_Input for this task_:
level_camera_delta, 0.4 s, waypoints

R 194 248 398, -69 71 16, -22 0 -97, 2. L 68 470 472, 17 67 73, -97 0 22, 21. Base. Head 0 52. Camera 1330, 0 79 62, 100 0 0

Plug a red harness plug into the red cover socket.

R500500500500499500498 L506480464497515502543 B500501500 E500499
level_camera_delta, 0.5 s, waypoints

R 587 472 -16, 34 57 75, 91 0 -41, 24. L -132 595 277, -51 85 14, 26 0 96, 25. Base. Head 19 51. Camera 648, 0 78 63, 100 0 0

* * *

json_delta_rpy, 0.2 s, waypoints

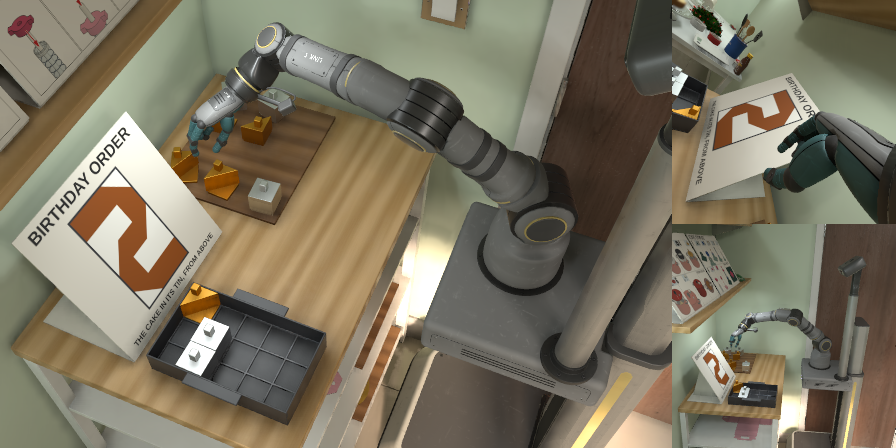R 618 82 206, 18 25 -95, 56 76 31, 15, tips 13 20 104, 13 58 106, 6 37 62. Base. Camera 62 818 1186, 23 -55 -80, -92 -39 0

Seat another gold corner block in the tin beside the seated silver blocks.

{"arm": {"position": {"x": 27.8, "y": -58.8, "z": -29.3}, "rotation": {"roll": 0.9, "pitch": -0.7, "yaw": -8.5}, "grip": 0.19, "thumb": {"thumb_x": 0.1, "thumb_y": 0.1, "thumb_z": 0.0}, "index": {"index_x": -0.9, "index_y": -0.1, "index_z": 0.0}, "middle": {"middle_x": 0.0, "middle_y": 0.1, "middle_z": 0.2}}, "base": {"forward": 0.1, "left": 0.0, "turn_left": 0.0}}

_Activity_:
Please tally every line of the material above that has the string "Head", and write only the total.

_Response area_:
2